Understanding the basics of link-based spam detection can improve your understanding of link valuation and help you understand how search engines approach the problem of spam detection, which can lead to better link building practices.

I’d like to talk about a few interesting link spam analysis concepts that search engines may use to evaluate your backlink profile.

Disclaimer:

I don’t work at a search engine, so I can make no concrete claims about how search engines evaluate links. Engines may use some, or none, of the techniques in this post. They also certainly use more (and more sophisticated) techniques than I can cover in this post. However, I spend a lot of time reading through papers and patents, so I thought it'd be worth sharing some of the interesting techniques.

#1 Truncated PageRank

The basics of Truncated PageRank are covered in the paper Linked-based Characterization and Detection of Web Spam. Truncated PageRank is a calculation that removes the direct “link juice” contribution provided by the first level(s) of links. So a page boosted by naïve methods (such as article marketing) are receiving a large portion of the PageRank value directly from the first layer. However, a link from a well linked to page will receive “link juice” contribution from additional levels. Spam pages will likely show a Truncated PageRank that is significantly less than the PageRank.

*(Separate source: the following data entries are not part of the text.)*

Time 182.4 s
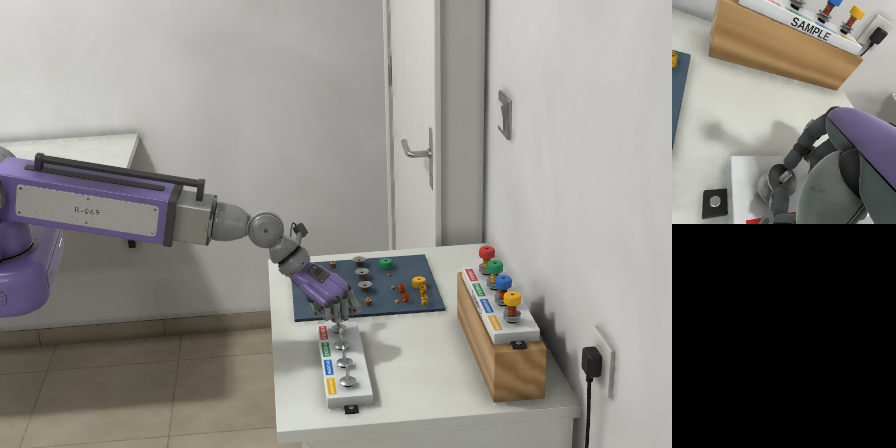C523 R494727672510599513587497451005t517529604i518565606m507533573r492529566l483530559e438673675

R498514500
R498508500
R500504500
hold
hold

The ratio of Truncated PageRank to PageRank can be a signal to indicate the spamminess of a link profile.

#2 Owned / Accessible Contributions

Links can be bucketed into three general buckets.

Links from owned content – Links from pages that search engines have determined some level of ownership (well-connected co-citation, IP, whois, etc.)
Links from accessible content – Links from non-owned content that is easily accessible to add links (blogs, forums, article directories, guest books, etc.)
Links from inaccessible content – Links from independent sources.

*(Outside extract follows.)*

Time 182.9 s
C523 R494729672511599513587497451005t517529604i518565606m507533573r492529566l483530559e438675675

A link from any one of these source is neither good nor bad. Links from owned content, via networks and relationships, are perfectly natural. However, a link from inaccessible content could be a paid link, so that bucket doesn’t mean it’s inherently good. However, knowing the bucket a link falls into can change the valuation.

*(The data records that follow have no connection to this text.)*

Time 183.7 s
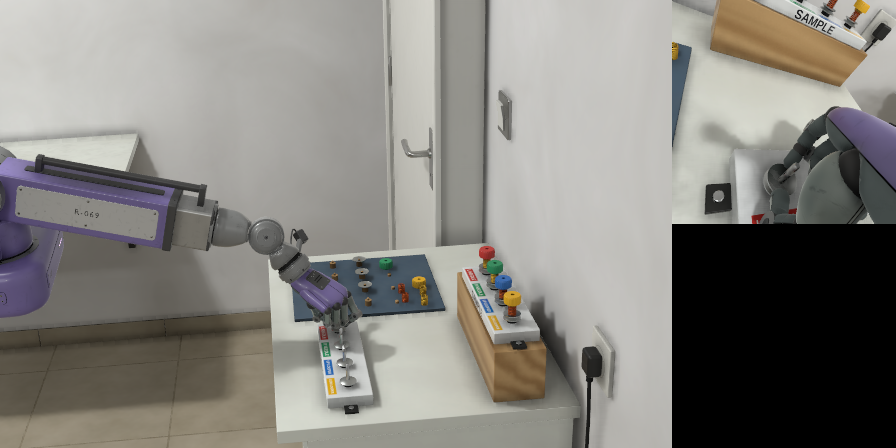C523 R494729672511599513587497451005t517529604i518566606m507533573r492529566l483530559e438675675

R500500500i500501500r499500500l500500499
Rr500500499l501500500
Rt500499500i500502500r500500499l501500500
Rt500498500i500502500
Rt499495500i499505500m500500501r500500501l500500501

This type of analysis on two sites can show a distinct difference in a link profile, all other factors being equal. The first site is primarily supported on links from content it directly controls or can gain access to. However, the second site has earned links from a substantially larger percentage of unique, independent sources. All things being equal, the second site is less likely to be spam.

#3 Relative Mass

Relative Mass accounts for the percent distribution of a profile for certain types of links. The example of the pie charts above demonstrates the concept of relative massive.

Relative Mass is discussed more broadly in the paper Link Spam Detection Based on Mass Estimation. Relative Mass analysis can define a threshold at which a page is determined “spam”. In the image above, the red circles have been identified as spam. The target page now has a portion of value attributed to it via “spam” sites. If this value of contribution exceeds a potential threshold, this page could have its rankings suppressed or the value passed through these links minimized. The example above is fairly binary, but there is often a large gradient between not spam and spam.

This type of analysis can be applied to tactics as well, such as distribution of links from comments, directories, articles, hijacked sources, owned pages, paid links, etc. The algorithm may provide a certain degree of “forgiveness” before its relative mass contribution exceeds an acceptable level.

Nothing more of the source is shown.